After much thought maybe best plan is too remove a frame of brood, pollen and stores from my weak colony and put into a nuke along with my new queen arriving tomorrow. Then leave the drone colony to die out and the remaining weak colony to either rebuild or die out also. then destroy all frames and stores sterliise and start again.
What dya think to that idea
 
.
Difficult to say when I have not seen hives and I do not know what they were at autumn. Now you said that queen was not queen looking.
 
After much thought maybe best plan is too remove a frame of brood, pollen and stores from my weak colony and put into a nuke along with my new queen arriving tomorrow. Then leave the drone colony to die out and the remaining weak colony to either rebuild or die out also. then destroy all frames and stores sterliise and start again.
What dya think to that idea
Your profile says three colonies - can't you make up a decently populated nuc to put the new queen in? otherwise that colony will struggle too. In all honesty I think the hive she was originally intended for is doomed - I'd have shaken them out a long time ago (and I'm not one to be hasty) so making up a fresh nuc would be a better idea - two or three brood, a frame of stores and a frame with drawn comb, plenty of bees, leave them q- for a few hours then introduce new queen in her cage with attendant bees(absolutely no point faffing around with removing them unless she and the workers are an import when you have to) put a bit of tape over the candy so the bees can't get at it and leave for a few days, then go in and remove he tape and wait fr them to get her out and laying. If there isn't much of a flow on it does help if you put a few pints of 1:1 syrup on.
 
Mostly agree with JBM, but would add that if your other colonies are not strong enough to make a nuc between them, then you don't need the new queen that's coming and will probably just be throwing her away by trying to introduce her to a weak or diminishing colony - in which case sell her on quickly.
 
Agree with JBM. The bees in that colony will be on their last legs. The drones dying while emerging suggests that there is no-one to feed them while they are emerging. So you have a colony of (probably) small drones and (definitely) expiring workers. In a week or two those workers will have died. So you will end up with a colony with a queen, and no workers to support her. (Well, by that time the new queen will be dead.)

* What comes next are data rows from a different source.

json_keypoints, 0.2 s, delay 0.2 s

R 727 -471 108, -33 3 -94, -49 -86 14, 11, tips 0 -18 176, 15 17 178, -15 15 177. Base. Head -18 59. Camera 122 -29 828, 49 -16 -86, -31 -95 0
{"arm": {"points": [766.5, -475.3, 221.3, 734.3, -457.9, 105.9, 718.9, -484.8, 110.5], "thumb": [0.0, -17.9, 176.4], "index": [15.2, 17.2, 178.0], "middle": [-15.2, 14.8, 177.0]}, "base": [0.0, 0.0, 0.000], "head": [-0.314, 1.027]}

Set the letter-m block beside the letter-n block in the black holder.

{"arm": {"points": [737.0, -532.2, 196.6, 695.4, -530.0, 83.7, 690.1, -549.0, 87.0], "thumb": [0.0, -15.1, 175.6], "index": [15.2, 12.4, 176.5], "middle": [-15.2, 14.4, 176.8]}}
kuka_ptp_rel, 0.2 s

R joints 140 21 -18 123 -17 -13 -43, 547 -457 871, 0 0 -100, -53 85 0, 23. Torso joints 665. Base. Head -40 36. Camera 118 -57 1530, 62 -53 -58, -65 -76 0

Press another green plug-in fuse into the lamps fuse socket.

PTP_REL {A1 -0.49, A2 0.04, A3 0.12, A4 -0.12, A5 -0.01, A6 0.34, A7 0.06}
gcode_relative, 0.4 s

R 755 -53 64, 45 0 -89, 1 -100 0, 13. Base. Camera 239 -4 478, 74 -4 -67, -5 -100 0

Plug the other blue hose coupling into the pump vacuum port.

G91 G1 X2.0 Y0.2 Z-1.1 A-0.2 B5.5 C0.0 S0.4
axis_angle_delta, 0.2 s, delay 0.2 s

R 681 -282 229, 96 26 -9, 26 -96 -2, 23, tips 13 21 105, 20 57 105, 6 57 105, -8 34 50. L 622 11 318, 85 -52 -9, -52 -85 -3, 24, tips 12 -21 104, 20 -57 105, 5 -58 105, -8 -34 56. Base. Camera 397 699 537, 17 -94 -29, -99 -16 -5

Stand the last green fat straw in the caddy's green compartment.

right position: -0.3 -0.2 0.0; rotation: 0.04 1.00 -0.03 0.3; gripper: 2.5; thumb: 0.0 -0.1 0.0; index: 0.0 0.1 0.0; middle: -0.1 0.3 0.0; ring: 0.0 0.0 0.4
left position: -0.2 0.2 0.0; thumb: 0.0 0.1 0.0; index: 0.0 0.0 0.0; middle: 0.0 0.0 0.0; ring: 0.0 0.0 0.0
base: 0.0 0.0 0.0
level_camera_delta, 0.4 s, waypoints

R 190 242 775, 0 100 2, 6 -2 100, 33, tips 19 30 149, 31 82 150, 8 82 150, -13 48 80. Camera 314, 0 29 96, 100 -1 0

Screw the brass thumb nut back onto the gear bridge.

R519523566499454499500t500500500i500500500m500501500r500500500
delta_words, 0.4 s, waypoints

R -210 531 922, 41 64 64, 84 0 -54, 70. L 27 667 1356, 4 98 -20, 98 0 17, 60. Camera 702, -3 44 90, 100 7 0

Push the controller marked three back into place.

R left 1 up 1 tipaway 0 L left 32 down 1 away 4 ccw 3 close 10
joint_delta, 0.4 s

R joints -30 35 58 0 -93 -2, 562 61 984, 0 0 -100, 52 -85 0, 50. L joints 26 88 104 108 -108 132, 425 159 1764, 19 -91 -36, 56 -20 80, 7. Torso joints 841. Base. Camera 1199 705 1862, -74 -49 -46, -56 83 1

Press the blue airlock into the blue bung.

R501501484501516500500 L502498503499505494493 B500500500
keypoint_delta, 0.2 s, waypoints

If you shake them out, at least they can support your other colonies until they die in the field of exhaustion.

Just had my first Drone Laying Queen... the consoling fact is that it is not my fault and it is not your fault. (Unlike most tragedies that befall bee keepers.)
 
Your profile says three colonies - can't you make up a decently populated nuc to put the new queen in? otherwise that colony will struggle too. In all honesty I think the hive she was originally intended for is doomed - I'd have shaken them out a long time ago (and I'm not one to be hasty) so making up a fresh nuc would be a better idea - two or three brood, a frame of stores and a frame with drawn comb, plenty of bees, leave them q- for a few hours then introduce new queen in her cage with attendant bees(absolutely no point faffing around with removing them unless she and the workers are an import when you have to) put a bit of tape over the candy so the bees can't get at it and leave for a few days, then go in and remove he tape and wait fr them to get her out and laying. If there isn't much of a flow on it does help if you put a few pints of 1:1 syrup on.

Hello again. i did have three clonies. but lost one this early spring and now looks like i am about to lose another due to drone laying queen. My final colony is weak having brood on just two frames, but they are now growing again.
So with my new queen i did the only thing i could do and that is i split my already weak colony into two nucs and introduced new queen yesterday. removed cage end this morning.
Both nucs have plenty of bees and appear to have settled well. I have introduced syrup to original queen nuc as they were drawing a new frame before split and so may continue.
I shall leave them alone now for a week and then re-access.
Thanks for your help much appreciated.